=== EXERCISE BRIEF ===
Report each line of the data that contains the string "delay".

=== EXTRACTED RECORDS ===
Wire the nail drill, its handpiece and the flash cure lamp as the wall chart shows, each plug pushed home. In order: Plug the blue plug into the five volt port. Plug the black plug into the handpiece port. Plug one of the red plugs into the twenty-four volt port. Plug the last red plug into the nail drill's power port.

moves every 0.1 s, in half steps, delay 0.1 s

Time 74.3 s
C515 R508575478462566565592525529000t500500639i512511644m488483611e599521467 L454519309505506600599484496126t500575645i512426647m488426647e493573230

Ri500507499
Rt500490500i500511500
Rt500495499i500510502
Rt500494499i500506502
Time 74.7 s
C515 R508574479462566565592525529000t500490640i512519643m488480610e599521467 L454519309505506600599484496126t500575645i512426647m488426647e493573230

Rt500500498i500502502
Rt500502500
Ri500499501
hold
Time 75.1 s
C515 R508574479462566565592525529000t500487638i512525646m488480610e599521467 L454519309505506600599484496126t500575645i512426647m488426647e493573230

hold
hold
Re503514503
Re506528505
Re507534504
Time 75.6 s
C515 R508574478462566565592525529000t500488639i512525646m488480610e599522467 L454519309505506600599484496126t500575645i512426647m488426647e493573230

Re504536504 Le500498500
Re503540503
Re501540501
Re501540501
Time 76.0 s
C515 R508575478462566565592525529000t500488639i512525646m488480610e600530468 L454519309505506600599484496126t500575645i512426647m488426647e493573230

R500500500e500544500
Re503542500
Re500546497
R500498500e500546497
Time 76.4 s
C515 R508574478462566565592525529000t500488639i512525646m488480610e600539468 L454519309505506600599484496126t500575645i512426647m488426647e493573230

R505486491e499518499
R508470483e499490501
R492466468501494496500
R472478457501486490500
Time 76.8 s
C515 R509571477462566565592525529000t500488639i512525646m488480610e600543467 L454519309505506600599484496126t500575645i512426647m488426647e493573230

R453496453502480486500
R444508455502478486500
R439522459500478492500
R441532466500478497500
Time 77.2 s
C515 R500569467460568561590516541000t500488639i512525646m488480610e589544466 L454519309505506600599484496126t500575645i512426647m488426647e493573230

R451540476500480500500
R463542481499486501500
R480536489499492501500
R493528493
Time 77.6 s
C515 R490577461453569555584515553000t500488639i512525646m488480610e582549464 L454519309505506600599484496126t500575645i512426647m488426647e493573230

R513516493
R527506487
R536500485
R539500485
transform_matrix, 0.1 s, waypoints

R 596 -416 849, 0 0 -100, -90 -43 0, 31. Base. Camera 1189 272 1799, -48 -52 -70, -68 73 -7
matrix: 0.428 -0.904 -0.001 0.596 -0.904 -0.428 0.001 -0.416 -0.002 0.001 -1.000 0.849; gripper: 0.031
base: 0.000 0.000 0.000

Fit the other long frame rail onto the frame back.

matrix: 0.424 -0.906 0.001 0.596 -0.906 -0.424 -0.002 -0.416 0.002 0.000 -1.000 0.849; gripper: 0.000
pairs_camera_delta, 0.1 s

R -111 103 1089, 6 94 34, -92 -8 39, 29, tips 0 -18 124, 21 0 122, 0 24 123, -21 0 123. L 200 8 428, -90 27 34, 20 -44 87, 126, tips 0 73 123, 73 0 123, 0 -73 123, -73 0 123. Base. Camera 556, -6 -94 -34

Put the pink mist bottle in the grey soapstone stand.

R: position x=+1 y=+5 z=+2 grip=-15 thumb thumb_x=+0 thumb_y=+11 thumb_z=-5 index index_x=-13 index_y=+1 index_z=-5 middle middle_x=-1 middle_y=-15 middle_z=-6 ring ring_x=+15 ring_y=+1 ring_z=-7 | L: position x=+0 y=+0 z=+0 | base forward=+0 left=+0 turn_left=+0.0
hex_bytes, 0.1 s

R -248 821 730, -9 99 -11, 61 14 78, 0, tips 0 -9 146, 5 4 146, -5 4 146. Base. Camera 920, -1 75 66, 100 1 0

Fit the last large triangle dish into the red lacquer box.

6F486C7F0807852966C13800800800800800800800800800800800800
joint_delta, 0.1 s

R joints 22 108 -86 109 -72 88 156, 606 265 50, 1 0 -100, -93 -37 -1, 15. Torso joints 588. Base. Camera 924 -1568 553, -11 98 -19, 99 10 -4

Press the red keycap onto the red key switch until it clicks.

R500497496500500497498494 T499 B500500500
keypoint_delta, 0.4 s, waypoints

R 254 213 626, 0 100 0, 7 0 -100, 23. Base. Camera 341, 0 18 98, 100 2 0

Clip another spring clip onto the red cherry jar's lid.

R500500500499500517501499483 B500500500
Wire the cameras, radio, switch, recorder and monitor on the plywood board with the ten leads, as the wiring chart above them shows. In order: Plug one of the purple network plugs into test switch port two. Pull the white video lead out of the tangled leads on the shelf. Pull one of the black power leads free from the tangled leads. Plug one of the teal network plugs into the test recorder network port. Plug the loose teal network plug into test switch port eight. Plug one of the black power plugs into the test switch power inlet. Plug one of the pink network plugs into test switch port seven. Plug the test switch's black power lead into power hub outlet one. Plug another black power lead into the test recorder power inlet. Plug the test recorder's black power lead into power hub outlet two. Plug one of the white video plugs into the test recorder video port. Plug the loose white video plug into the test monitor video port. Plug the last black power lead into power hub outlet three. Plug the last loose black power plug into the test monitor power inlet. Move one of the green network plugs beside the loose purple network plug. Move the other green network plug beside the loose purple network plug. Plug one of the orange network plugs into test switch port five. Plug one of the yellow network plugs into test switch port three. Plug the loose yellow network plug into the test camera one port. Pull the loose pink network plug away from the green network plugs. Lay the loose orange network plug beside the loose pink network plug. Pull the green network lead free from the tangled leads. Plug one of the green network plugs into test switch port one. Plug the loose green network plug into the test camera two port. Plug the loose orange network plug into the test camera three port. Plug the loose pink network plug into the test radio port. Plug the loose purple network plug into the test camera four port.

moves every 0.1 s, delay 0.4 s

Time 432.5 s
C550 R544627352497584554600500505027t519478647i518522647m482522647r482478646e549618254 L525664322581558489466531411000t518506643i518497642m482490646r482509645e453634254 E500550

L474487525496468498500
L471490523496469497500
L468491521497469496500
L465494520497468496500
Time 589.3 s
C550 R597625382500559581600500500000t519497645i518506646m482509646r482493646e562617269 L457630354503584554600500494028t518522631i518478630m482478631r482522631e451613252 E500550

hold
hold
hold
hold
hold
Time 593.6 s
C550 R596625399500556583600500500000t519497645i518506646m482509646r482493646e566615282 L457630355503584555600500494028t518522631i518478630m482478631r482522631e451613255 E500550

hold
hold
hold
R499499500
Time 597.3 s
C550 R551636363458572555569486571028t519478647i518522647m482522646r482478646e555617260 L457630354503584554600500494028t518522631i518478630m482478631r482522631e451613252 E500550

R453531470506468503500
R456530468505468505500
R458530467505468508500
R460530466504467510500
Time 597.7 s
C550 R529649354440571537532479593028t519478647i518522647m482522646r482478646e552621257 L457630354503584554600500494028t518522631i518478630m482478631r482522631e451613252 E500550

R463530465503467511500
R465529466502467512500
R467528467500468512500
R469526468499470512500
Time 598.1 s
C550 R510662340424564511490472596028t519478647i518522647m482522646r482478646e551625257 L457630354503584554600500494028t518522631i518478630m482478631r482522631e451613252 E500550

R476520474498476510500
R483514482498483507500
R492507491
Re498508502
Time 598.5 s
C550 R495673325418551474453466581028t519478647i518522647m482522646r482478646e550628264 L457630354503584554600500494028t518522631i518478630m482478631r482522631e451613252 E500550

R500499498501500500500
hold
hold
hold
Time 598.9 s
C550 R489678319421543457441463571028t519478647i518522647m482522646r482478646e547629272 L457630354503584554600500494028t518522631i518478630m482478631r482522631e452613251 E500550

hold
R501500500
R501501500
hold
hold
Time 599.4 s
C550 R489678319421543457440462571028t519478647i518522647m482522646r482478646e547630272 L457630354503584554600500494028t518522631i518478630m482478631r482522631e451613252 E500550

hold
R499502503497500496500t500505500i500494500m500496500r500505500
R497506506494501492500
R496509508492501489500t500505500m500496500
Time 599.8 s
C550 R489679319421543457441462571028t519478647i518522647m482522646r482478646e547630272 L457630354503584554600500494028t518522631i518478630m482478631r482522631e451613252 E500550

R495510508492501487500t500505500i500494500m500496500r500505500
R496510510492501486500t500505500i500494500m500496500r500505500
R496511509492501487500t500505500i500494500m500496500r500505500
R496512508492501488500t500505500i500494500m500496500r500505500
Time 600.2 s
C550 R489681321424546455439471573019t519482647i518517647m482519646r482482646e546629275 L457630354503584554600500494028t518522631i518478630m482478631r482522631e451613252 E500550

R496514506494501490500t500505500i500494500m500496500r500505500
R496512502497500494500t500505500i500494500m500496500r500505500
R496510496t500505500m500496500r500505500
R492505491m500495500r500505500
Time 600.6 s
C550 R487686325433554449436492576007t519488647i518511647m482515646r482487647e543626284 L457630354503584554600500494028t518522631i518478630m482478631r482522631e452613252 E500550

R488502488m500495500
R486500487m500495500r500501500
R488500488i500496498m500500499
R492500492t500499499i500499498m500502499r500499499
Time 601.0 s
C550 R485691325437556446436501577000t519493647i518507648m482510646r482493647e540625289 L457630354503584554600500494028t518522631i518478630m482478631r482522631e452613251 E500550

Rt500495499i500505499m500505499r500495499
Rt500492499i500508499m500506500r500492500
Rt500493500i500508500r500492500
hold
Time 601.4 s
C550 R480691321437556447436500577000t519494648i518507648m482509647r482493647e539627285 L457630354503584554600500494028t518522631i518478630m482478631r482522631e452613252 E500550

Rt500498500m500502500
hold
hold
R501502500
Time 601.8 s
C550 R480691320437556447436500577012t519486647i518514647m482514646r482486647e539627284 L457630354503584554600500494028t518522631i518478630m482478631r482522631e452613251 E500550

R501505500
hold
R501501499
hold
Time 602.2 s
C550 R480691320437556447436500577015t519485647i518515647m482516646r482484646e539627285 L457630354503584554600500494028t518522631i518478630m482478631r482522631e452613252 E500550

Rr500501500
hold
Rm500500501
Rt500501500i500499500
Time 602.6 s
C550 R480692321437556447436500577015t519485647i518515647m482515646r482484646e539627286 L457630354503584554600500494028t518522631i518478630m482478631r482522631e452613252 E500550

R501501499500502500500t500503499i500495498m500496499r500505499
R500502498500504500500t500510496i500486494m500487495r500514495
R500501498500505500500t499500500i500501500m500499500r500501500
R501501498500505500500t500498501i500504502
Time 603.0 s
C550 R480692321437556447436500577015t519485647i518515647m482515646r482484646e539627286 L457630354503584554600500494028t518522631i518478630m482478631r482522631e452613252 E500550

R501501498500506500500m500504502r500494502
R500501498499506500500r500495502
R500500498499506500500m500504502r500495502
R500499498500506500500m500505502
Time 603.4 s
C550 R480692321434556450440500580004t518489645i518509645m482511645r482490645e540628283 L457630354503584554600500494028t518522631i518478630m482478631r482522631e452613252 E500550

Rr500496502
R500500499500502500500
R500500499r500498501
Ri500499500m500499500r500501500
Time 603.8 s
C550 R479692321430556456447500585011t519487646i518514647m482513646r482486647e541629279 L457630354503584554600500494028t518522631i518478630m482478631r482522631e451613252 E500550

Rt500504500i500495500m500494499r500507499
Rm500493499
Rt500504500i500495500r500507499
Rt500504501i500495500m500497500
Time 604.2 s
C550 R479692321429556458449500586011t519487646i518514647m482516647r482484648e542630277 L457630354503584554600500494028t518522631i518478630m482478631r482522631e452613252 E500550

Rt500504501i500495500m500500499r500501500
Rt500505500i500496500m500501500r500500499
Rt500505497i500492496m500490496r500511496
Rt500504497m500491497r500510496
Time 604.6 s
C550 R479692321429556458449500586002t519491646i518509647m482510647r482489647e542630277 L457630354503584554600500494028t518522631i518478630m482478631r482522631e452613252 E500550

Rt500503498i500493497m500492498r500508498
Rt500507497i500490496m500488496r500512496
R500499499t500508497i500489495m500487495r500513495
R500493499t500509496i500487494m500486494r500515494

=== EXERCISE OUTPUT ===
moves every 0.1 s, in half steps, delay 0.1 s
moves every 0.1 s, delay 0.4 s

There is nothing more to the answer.